On weekends I work overtime from home in order to pay my DimHouse bill. Unfortunately, after I log on to my remote computer and begin to work, I lose connection. The prompt is very polite when it says it is trying 1 out of 20 times to connect, then 2 out of 20 times, then 3 out of 20 times. You get the idea.
I am convinced that you are mocking me with the cable TV. There are only two or three channels I watch at the end of a long day before I nod off. I like Bravo and sometimes Lifetime when it involves the Little Women of Anywhere or the Long Island Medium. 50% of the time I get a black screen with white words that say, “[my favorite channel here] is currently unavailable. Please retry later.” It never works later. But if I put on a show that I can’t stand, like Inside the NFL or Celebrity Wife Swap, it’s ALWAYS available. It’s as if the cable knows what I want to watch, then takes it away from me, like Lucy snatching the football from Charlie Brown, leaving him flat on his back with nothing but trust issues.
The worst is the remote. Punch this, then this, then this, then that again, and then punch the power button. The TV light comes on, but not the cable light. I punch again and the cable comes on, but the TV light goes off. This happens numerous times before I hurl it against the wall.
I have learned to “trick” the cable by punching the power button until the TV light comes on. I turn my back to the TV and point the remote at the window, on the opposite side of the room, while pretending to look at the stars or play with the cat. I mash the spongey little cable button, listen, and mash it again until I hear a click. The cable light comes on, the TV light STAYS on, and there’s the news! It’s a wonderful feeling.

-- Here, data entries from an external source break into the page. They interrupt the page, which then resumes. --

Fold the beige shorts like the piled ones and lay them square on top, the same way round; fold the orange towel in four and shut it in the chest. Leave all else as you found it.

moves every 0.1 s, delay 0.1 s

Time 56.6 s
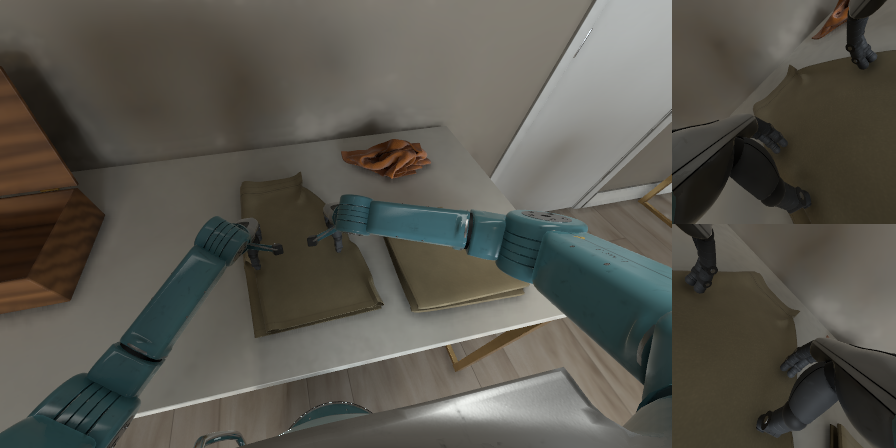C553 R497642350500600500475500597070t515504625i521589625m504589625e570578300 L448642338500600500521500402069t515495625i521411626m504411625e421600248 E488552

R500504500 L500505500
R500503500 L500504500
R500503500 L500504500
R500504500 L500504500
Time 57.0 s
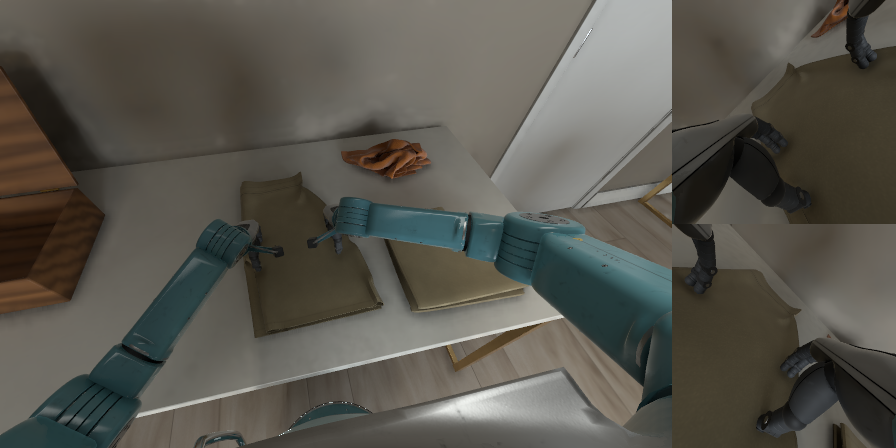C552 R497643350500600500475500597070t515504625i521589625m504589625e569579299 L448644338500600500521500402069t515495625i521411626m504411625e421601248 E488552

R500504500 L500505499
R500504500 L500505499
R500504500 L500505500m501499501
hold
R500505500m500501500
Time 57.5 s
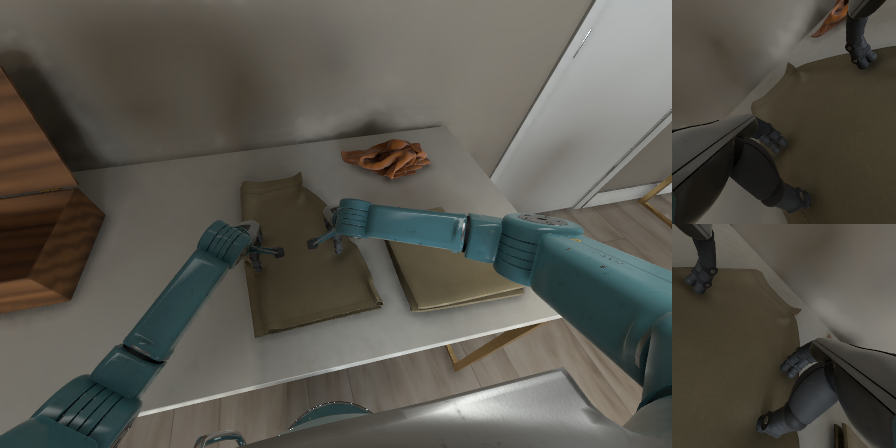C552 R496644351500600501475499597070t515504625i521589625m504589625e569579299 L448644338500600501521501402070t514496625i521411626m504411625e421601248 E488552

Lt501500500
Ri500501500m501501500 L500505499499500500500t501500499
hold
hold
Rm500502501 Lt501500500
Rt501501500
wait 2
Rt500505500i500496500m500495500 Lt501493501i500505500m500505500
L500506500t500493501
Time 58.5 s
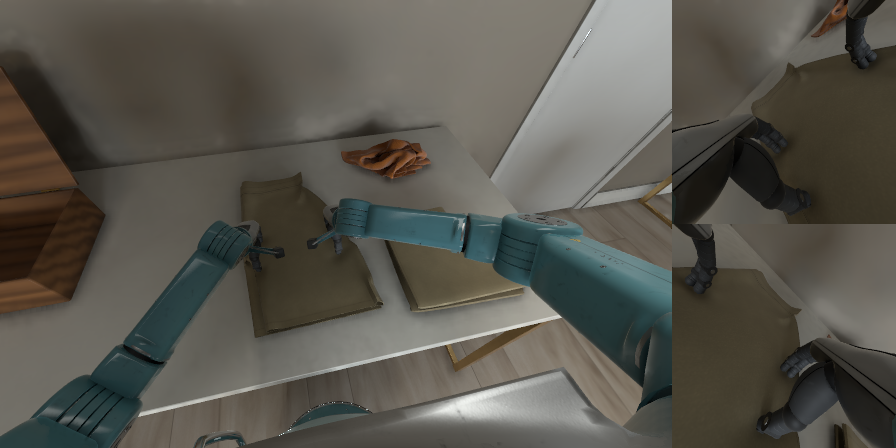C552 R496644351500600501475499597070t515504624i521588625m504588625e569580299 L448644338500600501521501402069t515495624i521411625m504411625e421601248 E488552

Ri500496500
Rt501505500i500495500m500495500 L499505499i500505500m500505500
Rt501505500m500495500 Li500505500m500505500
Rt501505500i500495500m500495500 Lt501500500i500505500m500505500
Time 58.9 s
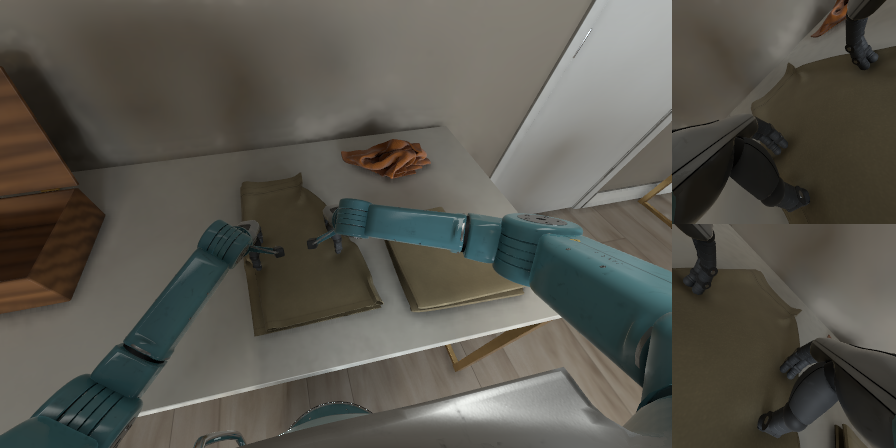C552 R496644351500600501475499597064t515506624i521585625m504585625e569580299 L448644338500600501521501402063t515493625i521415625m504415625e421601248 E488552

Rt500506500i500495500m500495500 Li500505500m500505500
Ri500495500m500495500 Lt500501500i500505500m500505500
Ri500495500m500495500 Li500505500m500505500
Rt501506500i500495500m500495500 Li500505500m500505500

But then I punch in the numbers for Bravo. “We’re sorry. Bravo is currently unavailable. You must watch something you hate until you fall asleep. Also, we know how much you love Project Runway, so that station will be unavailable as well, but only on the night that it airs. Please try again later.”

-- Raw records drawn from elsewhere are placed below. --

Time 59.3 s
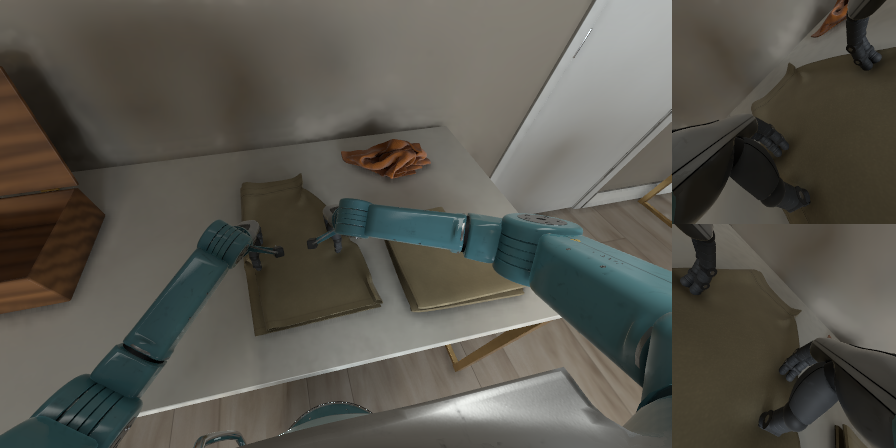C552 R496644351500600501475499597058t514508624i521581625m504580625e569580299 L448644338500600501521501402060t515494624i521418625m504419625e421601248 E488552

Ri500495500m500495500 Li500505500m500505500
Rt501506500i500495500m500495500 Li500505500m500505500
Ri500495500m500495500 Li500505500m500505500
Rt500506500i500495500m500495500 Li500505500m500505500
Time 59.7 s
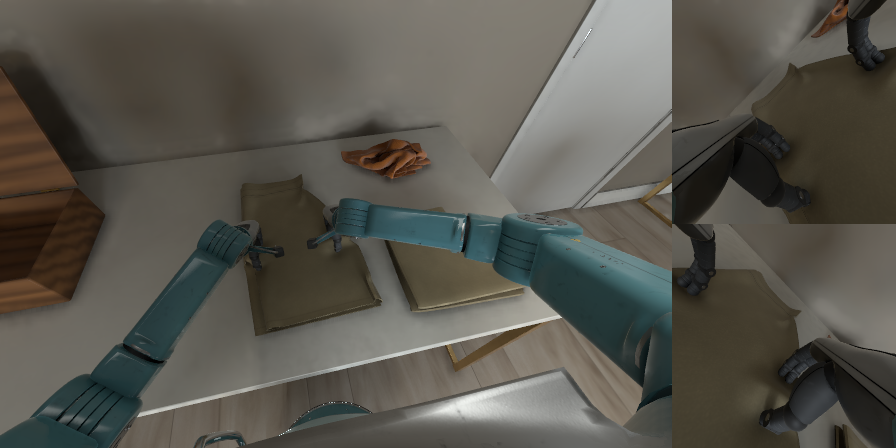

My point is, dear DimCasa, you have 30 days to make things right so that all I have to do is start my computer anywhere in the house without crawling under the desk. I only have to push one button to fire up the TV, which will not have a picture like a jigsaw puzzle and will not tell me that my shows are unavailable. I don’t think that’s too much to ask, given that the bill has quadrupled since I hired you.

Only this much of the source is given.